ESP32 WDT Timeout on Core 0

Hello,

I have a project which utilizes both the BLE and WiFi stacks, where the WiFi operations are restricted solely to the occasional use of AP mode for large data transfers to a mobile application. I have configured the project to pin both stacks to core 0, leaving my application code to execute on core 1.

The mobile app typically communicates with our device via BLE, but can request the activation of WiFi AP mode when a larger amount of data (~250KB) needs to be transferred via the web-server. We are utilizing UART2 to receive the data from a second micro-controller in the system at a baud rate of 500Kbps. We transfer data to the mobile app (web-server client) in chunks of 3300 bytes. Although data is being received from the secondary micro at 500Kbps, the transfer is not continuous but at a rate closer to 12K bytes per second.

On most occasions, the operations work fine. However, there are instances where we encounter a WDT Timeout on Core 0. Since this core is reserved for the “black box” code, it would appear there is an issue with how the stacks (and/or the interrupt handler for the UART) are managing their time.

Given the spotty occurrence of the problem, is there any advice for how we may be able to further diagnose the root cause of this issue?

Are there any modifications I can make to the Core 0 configuration which may help mitigate the problem?

Thanks in advance!
Mark

Seems like you have to yield to the watchdog task (wdt - Page 2 - ESP32 Forum) or disable the watchdog (ESP32: a better way than vTaskDelay to get around watchdog crash? - Programming Questions - Arduino Forum). I’m sure the people at GitHub - espressif/arduino-esp32: Arduino core for the ESP32 or ESP-IDF know the intrinsic technicalities regarding the watchdog in their frameworks :slight_smile:

Hi, maxgerhardt,

Yes, since this is occurring on Core 0, I would presume something in the Espressif code is not yielding properly. I would not desire to disable the WDT, as that could prove problematic with poor code. I was not sure how much of the low-level code is actually Espressif and how much potential wrapper code may have been developed by PlatformIO for the ESP32 package. I posted here first in an effort to glean some more insight, and determine whether the knowledgeable PlatformIO team had encountered issues like this.

Thanks for your comments, it does answer one question for me - I’ll have to pursue this on the Espressif forum!

Best Regards,
Mark

Just wanted to provide an update for anyone following this thread…

Following communications with Espressif, I learned this “Interrupt WDT timeout on Core 0” was specifically related to spending too much time in an interrupt handler. In my case, it turned out to be related to the UART handler.
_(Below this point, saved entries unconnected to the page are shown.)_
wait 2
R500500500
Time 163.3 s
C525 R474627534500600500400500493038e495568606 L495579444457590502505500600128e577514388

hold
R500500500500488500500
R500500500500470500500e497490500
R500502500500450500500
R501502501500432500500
Further diagnostics proved that one of the API calls for the Espressif web-server interface was blocking my code for up to 250ms. During that time, my task was blocked and was unable to service the software buffer for the UART at all. Once my 2KB circular software buffer had reached its storage limit, subsequent calls to the interrupt handler were unable to empty the hardware FIFO since there was no storage left to save it to. Although the interrupt request was being cleared, the handler became re-entrant due to the persistent FIFO full status.

I had to modify my code to make the circular buffer large enough to ride through these large periods of blocking activity. Additionally, I modified the UART interrupt handler to flush the hardware FIFO and set a buffer overflow flag if I encounter a buffer overrun condition in the future. Once these changes were done, the problems disappeared.

I hope this detail helps someone else encountering these issues…

Thanks for your help!

Thanks for this great information, I seem to have run into a similar problem. Is there any chance you could share at the code level the modifications you made?